エンジュを振り切る。帰ってゲームもやる。
両方やらなくてはならないのが勇者の辛い所である。勇者は心の中で、一人覚悟を決めたのだった!
覚悟完了! いざ行かん! 魔の誘いへ!
結局、茶も頼まずにムーンライトパワーを出た二人。満月は訝しげな顔をしたのだったが、仕事が減ったからか軽快に一息を付き、店の扉に おしまい と書かれた看板を下げた。
この日の店の売り上げは、1万6000円であった。
第一局面
池袋といえば、冷やかしでもなんでも乙女ロードは鉄板であろう。腐の聖地。夢女子のコホリント。そして、血で血を洗う戦場でもある。メディアなどではまるで街全体がBL一色のように取り上げられるが実はそうでもない。乙女ロードと銘打たれた区画はごく狭い路地の一部にある。店舗も手ざまなところが多く人の出入りが多い時期はすし詰めとなる事必至。お遊び気分で出歩く事勧められない暗黒街道であった。
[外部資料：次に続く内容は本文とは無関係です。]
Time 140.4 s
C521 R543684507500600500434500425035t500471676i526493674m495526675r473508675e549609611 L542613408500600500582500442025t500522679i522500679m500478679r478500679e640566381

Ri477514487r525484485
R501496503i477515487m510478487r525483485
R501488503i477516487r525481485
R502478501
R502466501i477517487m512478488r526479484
「池袋に来たら、ねぇ? 一度は百鬼夜行を生で見たいものだよなぁ?」
したり顔でそう言う勇者であったが実は乙女ロード初体験。珍しいもの見たさの興味はあったがゲームと野次馬根性を秤にかけた結果、脚が遠のき今日まで未経験。本日はドキドキワクワク好奇心である。
「乙女ロードねぇ……」
反面、エンジュは失望しかのような表情を見せた。これには勇者も意外な様子。
「? あまりこういった場所には興味がないか?」
「そういうわけじゃないけど……まぁ、行きましょうか」
含みをもたせたエンジュに若干の沸切らなさを覚えるも、勇者は一歩を踏み出した。
さぁ……いざ! 禁断の聖地へ……!
……
しょぼい。
なんだろうかこの閑散とした通りは。悪鬼ひしめくモンスターハウスを期待値していた勇者の予想は完全に外れ拍子抜けしてしまっている。おかしい。なぜこうなった。これではただの散歩ではないか! 勇者の腹に忿怒の炎が湧き上がる。
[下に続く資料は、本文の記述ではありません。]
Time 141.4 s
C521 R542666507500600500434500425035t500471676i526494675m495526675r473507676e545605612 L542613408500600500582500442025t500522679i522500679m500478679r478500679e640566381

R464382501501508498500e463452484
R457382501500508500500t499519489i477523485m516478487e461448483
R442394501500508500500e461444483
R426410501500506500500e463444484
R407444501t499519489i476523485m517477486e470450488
「多分なんだけど、貴方、メイトととらの穴が移転したの、知らないでしょ」
「……え? メイトって昔ここにあったの?」
「あぁ……そこから……」
そう。勇者はまったく知らなかったのだ。かつて隆盛を極めた乙女ロードは、アニメイトととらのあなの移転。フロマージュの閉店などにより客数は減少。現在は中池袋を通る乙女ロードが主流となっているという事を!
まんだらけなどがある故コアな人間は未だ旧乙女ロードに集まるが、現在は平日の夕方であり数は微小。仕事帰りのくたびれたOLが英気を養いに訪れるくらいのもので、勇者が期待していた腐海の住人は見られない。
「そ、そんな歴史が……」
「まぁせっかく来たんだから、薄い本の一冊や二冊見ていきましょう。そういえば私、行きたい店があったのよ」
「……ここまで来たんだ。何もせず帰るのも間抜けだな。付き合おう」
「やった」と、飛び上がり歩き出したエンジュ。逃亡を阻止するために腕を掴まれている勇者は彼女(?)の挙動に合わせ縦横無尽に揺れながら雑居ビルのテナントに辿り着いた。店内は薄暗く、どこか血の臭いがする打ちっ放しの造りであり、キャンペーンや新刊の案内もなく、ただ平積みされた薄い本が並べられているだけであった。形だけ見れば即売会かと勘違いしそうなレイアウトである。ちなみに、すべて18禁であるのはいうまでもない。
「……異様だな」
「そりゃそうよ。ここはニッチなジャンルが並べられるマイノリティの聖域なんだから。いわゆる、パンピーお断りってやつよ」
エンジュのいう通り、置いてあるジャンルはいずれも異常な趣向が描かれたものであった。虫姦や触手など序の口ジョージ。機械や乗用車ならまだ分かる方で、上級者向けになるとデトロイトダムや城堀などの貯水。マッターホルンやマリアナ海峡などの超自然造形物。 果てはアディアフォラやらタウヒートやらネガティブケイパビリティなどの、概念による倒錯的な性のナンセンスを具象化したアーティファクトさえ存在していた。ここまでくると外宇宙の脅威より人類にとって脅威である。
「あら。百式×ディジェのBL本があるわよロト。まだまだΖの人気は衰えていないようね」
ムーバルフレームを脱いだ百式がキリマンジャロでディジェの豚穴フェイスにメガバズーカランチャーをえぇいままよする本
エンジュが手にしていた同人誌のタイトルには、確かにそう記されていた。
……
あ、頭が痛い……っ! 吐き気もだっ!
脳髄に直接響くような頭の悪い怪文書に勇者は毒をくらった。パワーワードなどというなまっちょろいミームではまるで足りないドス黒いネーミングはさしずめカーネイジオラクルといったところか。要エチケット袋案件である。
「で、出よう……」
勇者! 完全敗北!
貪欲なる性への探究心になすすべなく無事死亡!
「じゃ、次どこ行こっか」
「えっ!?」
しかしこれで終わったわけではない! 満身創痍の勇者であったが、エンジュの探究心は未だ満たされていない!
「何間抜けな声上げてるのよ。夜までまだまだ。そして夜はもっと長いのよ! さぁ! 早く次! 私は気が短いの! 早くして!」
「は、はいぃ!」
怒号に当てられ勇者は悲鳴を上げながら次なる地へと向かった。第一局の勝者は無論エンジュである。
果たして勇者は、次なるステージで敗者の汚名を返上する事ができるのか。戦いは、第二局面へと移るのであった。